Bibl.: A. Manrique, Annales Cistercienses, t. III, Lugduni, Iacobi Cardon, 1631 (apéndice); J. Moreno Curiel, Jardín de flores de la Gracia [...] Vida y Virtudes de Antonia Jacinta de Navarra [...], Burgos, Atanasio Figueroa, 1736; A. Rodríguez López, EL Real Monasterio de las Huelgas y el Hospital del Rey, t.

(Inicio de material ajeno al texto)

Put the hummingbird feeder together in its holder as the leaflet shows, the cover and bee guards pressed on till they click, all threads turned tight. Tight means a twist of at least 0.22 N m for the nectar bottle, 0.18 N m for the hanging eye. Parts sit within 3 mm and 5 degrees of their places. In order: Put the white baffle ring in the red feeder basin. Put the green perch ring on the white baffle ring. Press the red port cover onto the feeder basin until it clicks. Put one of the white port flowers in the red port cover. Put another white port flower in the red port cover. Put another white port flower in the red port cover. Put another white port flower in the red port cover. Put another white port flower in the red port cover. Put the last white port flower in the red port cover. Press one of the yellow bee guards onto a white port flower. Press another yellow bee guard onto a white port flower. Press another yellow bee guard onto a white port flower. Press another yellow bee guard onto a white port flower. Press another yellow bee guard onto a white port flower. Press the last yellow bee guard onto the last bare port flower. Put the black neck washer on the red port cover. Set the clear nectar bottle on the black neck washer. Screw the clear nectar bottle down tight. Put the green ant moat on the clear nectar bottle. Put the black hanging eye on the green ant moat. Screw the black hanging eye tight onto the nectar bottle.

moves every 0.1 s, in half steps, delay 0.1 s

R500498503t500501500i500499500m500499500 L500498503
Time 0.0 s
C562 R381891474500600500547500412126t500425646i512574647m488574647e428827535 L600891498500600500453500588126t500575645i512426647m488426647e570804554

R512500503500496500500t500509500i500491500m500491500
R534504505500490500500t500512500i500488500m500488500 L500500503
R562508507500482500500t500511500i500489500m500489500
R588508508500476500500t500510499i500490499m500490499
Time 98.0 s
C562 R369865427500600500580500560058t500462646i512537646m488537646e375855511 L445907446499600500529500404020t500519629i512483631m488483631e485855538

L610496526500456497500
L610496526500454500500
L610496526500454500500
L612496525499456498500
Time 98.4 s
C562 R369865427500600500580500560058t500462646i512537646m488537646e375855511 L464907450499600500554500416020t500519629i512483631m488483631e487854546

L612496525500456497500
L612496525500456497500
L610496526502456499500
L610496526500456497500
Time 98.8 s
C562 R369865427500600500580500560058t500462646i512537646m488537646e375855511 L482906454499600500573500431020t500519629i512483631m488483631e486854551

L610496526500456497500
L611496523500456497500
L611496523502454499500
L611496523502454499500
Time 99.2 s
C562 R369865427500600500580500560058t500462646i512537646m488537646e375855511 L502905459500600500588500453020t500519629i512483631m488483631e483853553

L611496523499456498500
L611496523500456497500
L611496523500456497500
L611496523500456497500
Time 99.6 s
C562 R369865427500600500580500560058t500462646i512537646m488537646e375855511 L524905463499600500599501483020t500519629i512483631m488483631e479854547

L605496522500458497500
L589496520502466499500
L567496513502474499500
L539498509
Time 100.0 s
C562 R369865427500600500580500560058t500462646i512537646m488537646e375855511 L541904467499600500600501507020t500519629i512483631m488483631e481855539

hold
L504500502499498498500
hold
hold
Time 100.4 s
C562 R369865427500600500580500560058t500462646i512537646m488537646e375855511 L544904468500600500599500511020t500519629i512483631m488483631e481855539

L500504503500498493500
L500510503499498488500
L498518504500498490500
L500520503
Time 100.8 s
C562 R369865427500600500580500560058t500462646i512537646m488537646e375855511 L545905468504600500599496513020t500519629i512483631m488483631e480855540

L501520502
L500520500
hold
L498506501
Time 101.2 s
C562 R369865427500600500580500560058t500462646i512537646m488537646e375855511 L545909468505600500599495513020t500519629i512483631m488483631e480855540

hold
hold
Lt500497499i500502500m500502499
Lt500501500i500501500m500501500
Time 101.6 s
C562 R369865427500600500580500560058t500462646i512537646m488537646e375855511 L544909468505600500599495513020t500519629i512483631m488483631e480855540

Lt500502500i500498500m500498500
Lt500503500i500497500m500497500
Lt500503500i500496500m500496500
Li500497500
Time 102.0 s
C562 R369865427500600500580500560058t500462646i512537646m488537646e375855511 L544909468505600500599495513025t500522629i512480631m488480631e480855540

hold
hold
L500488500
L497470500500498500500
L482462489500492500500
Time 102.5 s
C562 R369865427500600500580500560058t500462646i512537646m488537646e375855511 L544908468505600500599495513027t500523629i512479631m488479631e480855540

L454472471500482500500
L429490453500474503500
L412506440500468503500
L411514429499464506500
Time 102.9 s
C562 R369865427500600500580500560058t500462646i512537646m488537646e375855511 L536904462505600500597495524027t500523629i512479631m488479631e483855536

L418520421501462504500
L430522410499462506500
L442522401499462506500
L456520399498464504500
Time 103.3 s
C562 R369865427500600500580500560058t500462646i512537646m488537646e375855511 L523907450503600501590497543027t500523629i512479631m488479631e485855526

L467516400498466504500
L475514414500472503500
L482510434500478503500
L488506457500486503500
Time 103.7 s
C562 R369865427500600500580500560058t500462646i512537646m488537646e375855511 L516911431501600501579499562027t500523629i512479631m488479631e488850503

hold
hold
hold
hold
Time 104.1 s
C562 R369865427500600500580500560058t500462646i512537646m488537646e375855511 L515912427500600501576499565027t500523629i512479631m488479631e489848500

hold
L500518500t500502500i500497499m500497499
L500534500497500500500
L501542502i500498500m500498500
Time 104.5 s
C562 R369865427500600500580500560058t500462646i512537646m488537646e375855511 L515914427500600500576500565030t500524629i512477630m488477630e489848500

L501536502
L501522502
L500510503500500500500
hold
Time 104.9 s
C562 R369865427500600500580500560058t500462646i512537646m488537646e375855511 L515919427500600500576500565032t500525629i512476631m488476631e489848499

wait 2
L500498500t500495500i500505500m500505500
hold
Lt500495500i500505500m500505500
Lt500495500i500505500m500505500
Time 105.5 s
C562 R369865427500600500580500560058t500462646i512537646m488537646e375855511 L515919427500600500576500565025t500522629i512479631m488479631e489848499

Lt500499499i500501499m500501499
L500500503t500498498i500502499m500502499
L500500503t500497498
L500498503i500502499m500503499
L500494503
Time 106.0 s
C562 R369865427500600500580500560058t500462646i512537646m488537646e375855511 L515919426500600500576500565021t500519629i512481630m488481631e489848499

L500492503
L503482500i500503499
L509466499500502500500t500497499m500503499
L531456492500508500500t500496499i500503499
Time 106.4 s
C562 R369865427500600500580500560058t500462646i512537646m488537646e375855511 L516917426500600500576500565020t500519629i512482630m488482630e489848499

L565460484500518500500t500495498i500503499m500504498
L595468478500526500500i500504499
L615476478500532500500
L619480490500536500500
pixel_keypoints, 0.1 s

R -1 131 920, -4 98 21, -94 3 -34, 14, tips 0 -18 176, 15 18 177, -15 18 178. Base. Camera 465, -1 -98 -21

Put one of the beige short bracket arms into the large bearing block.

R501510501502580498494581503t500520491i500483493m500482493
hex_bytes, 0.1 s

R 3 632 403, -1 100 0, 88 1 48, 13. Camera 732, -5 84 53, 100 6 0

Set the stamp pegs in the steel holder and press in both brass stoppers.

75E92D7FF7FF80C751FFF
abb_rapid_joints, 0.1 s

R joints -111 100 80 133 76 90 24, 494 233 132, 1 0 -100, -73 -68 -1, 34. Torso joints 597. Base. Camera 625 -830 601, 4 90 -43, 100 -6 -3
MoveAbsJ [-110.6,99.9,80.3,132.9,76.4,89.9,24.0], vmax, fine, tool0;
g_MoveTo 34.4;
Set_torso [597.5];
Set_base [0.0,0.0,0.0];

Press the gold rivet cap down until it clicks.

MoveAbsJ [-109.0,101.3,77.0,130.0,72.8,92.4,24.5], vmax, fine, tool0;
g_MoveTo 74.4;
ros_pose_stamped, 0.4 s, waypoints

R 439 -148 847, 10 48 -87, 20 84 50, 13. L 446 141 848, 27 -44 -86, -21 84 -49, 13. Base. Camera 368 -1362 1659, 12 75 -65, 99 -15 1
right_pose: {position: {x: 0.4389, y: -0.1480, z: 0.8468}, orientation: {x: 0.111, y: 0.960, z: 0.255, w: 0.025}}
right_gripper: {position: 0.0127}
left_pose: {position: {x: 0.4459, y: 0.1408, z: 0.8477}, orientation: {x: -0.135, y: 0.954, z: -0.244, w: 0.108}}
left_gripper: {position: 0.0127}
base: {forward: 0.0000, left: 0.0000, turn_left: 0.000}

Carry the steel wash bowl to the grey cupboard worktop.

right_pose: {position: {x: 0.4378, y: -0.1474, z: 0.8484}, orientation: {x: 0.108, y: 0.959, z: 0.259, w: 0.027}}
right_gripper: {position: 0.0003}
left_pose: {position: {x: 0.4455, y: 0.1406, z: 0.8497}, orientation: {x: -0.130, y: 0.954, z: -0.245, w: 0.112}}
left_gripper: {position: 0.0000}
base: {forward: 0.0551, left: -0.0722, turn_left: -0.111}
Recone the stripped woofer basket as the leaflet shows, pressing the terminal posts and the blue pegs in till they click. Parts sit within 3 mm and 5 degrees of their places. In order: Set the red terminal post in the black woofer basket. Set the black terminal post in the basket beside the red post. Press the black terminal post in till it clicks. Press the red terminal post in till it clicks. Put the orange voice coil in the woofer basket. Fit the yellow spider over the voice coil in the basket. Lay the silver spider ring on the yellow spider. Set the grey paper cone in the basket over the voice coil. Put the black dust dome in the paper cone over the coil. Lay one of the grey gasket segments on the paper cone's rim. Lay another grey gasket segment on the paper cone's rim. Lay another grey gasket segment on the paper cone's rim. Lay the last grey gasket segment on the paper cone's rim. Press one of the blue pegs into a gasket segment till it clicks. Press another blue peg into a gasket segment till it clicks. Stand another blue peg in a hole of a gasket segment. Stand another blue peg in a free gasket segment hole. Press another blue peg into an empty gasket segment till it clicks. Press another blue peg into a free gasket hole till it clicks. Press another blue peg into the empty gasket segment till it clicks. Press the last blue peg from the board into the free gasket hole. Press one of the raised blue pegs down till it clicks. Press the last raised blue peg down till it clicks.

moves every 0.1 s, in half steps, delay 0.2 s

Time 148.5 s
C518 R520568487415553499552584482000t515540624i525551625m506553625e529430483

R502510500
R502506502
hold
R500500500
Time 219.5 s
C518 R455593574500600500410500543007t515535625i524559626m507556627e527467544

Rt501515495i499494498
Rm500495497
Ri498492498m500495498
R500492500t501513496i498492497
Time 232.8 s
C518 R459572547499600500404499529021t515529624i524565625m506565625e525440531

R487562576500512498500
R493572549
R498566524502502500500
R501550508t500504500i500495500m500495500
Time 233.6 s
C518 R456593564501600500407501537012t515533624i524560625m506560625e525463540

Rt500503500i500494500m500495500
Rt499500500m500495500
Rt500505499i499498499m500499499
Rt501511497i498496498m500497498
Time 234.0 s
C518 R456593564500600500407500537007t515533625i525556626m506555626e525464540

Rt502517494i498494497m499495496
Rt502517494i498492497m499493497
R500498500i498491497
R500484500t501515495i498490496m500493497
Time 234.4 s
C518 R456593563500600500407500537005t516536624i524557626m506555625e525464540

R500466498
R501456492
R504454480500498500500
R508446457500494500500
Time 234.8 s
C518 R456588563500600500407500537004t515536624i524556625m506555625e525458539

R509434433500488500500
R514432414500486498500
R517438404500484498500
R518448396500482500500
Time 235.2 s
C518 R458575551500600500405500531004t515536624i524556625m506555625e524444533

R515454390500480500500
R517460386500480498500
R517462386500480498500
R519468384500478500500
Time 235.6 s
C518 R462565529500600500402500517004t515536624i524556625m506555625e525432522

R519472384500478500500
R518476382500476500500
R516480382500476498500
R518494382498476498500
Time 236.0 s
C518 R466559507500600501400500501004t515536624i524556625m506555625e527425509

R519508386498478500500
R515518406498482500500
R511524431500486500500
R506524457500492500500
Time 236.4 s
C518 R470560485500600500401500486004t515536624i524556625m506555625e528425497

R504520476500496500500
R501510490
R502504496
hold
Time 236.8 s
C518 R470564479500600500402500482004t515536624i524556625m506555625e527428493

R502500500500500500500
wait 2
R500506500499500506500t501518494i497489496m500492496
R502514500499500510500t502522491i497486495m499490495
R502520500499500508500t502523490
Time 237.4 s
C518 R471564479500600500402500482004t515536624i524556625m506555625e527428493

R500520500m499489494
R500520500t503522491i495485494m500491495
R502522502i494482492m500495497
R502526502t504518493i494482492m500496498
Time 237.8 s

II, Burgos, Imprenta y Librería del Centro Católico, 1907; L. Serrano, Una estigmatizada cisterciense, Burgos, Imprenta y Librería del Centro Católico, 1924; J. Escrivá de Balaguer, La Abadesa de las Huelgas, tesis doctoral, Madrid, Santo Rosario, 1944; M. Fórmica, La Hija de don Juan de Austria, Madrid, Revista de Occidente, 1973; D. Yáñez Neira, “La espiritualidad en el Monasterio de las Huelgas”, en Cistercium, año 39, n.º 172 (1987), págs. 398-401; “Cuarto centenario del Pastelero de Madrigal (1595-1995)”, en Anuario Jurídico y Económico Escurialense, n.º XXVIII (1995), págs. 577-659 (desde la pág. 601 hasta la 658, ofrece este autor la transcripción literal del manuscrito existente en el archivo del monasterio de Oseira); M. Sánchez de la Hoz, “El Real Monasterio de las Huelgas, Ana de Austria y el pastelero de Madrigal”, en Diario de Burgos, 13 de septiembre de 1987, pág. 27.